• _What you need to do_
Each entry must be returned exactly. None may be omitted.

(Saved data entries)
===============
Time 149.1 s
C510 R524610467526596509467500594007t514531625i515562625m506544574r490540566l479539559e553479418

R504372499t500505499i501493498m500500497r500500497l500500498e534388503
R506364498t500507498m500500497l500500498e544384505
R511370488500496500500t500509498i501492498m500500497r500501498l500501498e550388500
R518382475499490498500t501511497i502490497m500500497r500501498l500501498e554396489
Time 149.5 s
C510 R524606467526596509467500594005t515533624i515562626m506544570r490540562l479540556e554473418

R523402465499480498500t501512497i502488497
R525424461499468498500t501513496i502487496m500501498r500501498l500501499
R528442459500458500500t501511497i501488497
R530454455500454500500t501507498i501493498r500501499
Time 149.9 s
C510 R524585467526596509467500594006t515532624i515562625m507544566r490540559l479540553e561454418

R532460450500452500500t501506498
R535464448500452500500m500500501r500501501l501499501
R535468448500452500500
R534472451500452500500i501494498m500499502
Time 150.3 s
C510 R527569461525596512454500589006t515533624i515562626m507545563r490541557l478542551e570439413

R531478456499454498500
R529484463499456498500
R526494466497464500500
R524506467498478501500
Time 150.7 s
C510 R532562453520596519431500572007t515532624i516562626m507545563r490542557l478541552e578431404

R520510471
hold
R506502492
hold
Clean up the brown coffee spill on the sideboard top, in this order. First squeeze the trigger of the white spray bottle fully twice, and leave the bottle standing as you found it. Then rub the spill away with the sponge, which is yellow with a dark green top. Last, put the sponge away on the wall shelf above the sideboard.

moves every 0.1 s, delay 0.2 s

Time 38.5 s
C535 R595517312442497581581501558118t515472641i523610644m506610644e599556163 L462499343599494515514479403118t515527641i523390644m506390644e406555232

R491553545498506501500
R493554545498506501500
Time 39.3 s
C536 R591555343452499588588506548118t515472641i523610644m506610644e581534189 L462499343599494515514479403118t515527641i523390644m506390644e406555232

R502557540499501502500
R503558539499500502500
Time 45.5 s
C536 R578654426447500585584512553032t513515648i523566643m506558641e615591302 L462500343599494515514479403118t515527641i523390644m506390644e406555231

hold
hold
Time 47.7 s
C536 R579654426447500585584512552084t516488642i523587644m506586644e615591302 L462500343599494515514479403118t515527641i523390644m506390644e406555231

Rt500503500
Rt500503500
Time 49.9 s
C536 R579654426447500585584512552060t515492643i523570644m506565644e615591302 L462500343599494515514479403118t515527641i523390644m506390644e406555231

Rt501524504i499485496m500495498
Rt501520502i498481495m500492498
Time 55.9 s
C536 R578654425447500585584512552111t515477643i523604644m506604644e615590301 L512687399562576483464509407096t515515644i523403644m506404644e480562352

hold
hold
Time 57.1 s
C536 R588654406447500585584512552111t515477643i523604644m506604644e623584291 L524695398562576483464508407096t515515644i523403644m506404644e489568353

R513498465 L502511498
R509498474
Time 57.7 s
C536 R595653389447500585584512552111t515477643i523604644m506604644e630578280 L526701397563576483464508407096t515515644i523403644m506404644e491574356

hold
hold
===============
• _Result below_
Time 149.1 s
C510 R524610467526596509467500594007t514531625i515562625m506544574r490540566l479539559e553479418

R504372499t500505499i501493498m500500497r500500497l500500498e534388503
R506364498t500507498m500500497l500500498e544384505
R511370488500496500500t500509498i501492498m500500497r500501498l500501498e550388500
R518382475499490498500t501511497i502490497m500500497r500501498l500501498e554396489
Time 149.5 s
C510 R524606467526596509467500594005t515533624i515562626m506544570r490540562l479540556e554473418

R523402465499480498500t501512497i502488497
R525424461499468498500t501513496i502487496m500501498r500501498l500501499
R528442459500458500500t501511497i501488497
R530454455500454500500t501507498i501493498r500501499
Time 149.9 s
C510 R524585467526596509467500594006t515532624i515562625m507544566r490540559l479540553e561454418

R532460450500452500500t501506498
R535464448500452500500m500500501r500501501l501499501
R535468448500452500500
R534472451500452500500i501494498m500499502
Time 150.3 s
C510 R527569461525596512454500589006t515533624i515562626m507545563r490541557l478542551e570439413

R531478456499454498500
R529484463499456498500
R526494466497464500500
R524506467498478501500
Time 150.7 s
C510 R532562453520596519431500572007t515532624i516562626m507545563r490542557l478541552e578431404

R520510471
hold
R506502492
hold
Clean up the brown coffee spill on the sideboard top, in this order. First squeeze the trigger of the white spray bottle fully twice, and leave the bottle standing as you found it. Then rub the spill away with the sponge, which is yellow with a dark green top. Last, put the sponge away on the wall shelf above the sideboard.

moves every 0.1 s, delay 0.2 s

Time 38.5 s
C535 R595517312442497581581501558118t515472641i523610644m506610644e599556163 L462499343599494515514479403118t515527641i523390644m506390644e406555232

R491553545498506501500
R493554545498506501500
Time 39.3 s
C536 R591555343452499588588506548118t515472641i523610644m506610644e581534189 L462499343599494515514479403118t515527641i523390644m506390644e406555232

R502557540499501502500
R503558539499500502500
Time 45.5 s
C536 R578654426447500585584512553032t513515648i523566643m506558641e615591302 L462500343599494515514479403118t515527641i523390644m506390644e406555231

hold
hold
Time 47.7 s
C536 R579654426447500585584512552084t516488642i523587644m506586644e615591302 L462500343599494515514479403118t515527641i523390644m506390644e406555231

Rt500503500
Rt500503500
Time 49.9 s
C536 R579654426447500585584512552060t515492643i523570644m506565644e615591302 L462500343599494515514479403118t515527641i523390644m506390644e406555231

Rt501524504i499485496m500495498
Rt501520502i498481495m500492498
Time 55.9 s
C536 R578654425447500585584512552111t515477643i523604644m506604644e615590301 L512687399562576483464509407096t515515644i523403644m506404644e480562352

hold
hold
Time 57.1 s
C536 R588654406447500585584512552111t515477643i523604644m506604644e623584291 L524695398562576483464508407096t515515644i523403644m506404644e489568353

R513498465 L502511498
R509498474
Time 57.7 s
C536 R595653389447500585584512552111t515477643i523604644m506604644e630578280 L526701397563576483464508407096t515515644i523403644m506404644e491574356

hold
hold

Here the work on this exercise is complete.